About the team
NVIDIA has continuously reinvented itself over two decades. Our invention of the GPU in 1999 sparked the growth of the PC gaming market, redefined modern computer graphics, and revolutionized parallel computing. More recently, GPU deep learning ignited modern AI — the next era of computing. NVIDIA is a 'learning machine' that constantly evolves by adapting to new opportunities that are hard to solve, require parallel computing, and have a big impact. This is our life's work to amplify human imagination and intelligence.
We are building a new team to drive the architecture and development of systems software and solutions that enable researchers and developers to easily and effectively utilize NVIDIA's state-of-the-art AI infrastructure and products.
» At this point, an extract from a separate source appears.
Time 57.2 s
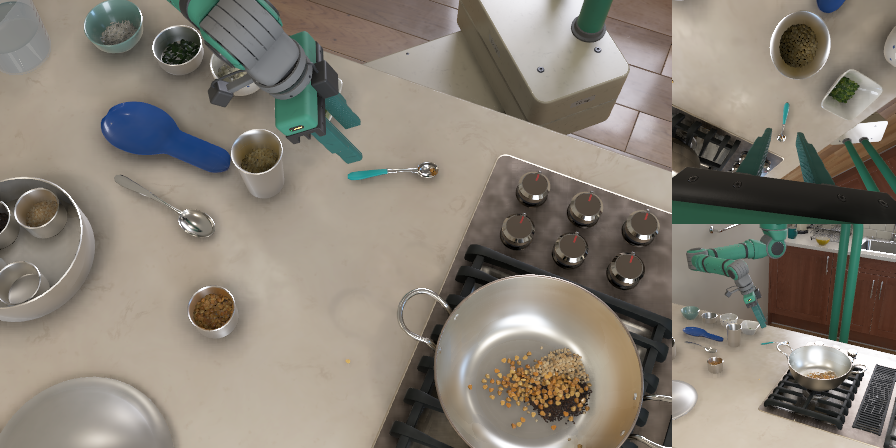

We need passionate, hardworking, and creative people to help us build a world-class system!
What you'll be doing:
- Designing and implementing distributed systems software for large-scale AI infrastructure.
- Developing software for scheduling and resource management across many GPUs and servers.
- Optimizing performance and ensuring low-latency operation of critical AI workloads.
- Collaborating with hardware and software teams to integrate new technologies and improve overall system efficiency.
- Debugging and resolving complex issues in a distributed environment.
- Participate in architectural discussions, design reviews, and code reviews.
What we need to see:
- BS or MS degree in Computer Science, Computer Engineering, or a related field (or equivalent experience).
- 8+ years of experience in software development, with a focus on system-level programming.
- Expertise in Python and C++.
- Strong background in distributed systems, including experience with scheduling, resource management, and inter-process communication.
- Solid understanding of Linux operating systems, including kernel-level programming concepts.
- Experience with performance optimization and debugging tools.
- Proven ability to work independently and as part of a collaborative team.
Ways to stand out from the crowd:
- Experience with CUDA programming.
- Familiarity with containerization technologies (e.g., Docker, Kubernetes) and workload managers (e.g., SLURM).
- Understanding of machine learning frameworks and workflows.
- Experience with cloud technologies (e.g., AWS, Azure, GCP).
- Strong problem-solving skills and a passion for building high-performance, scalable systems.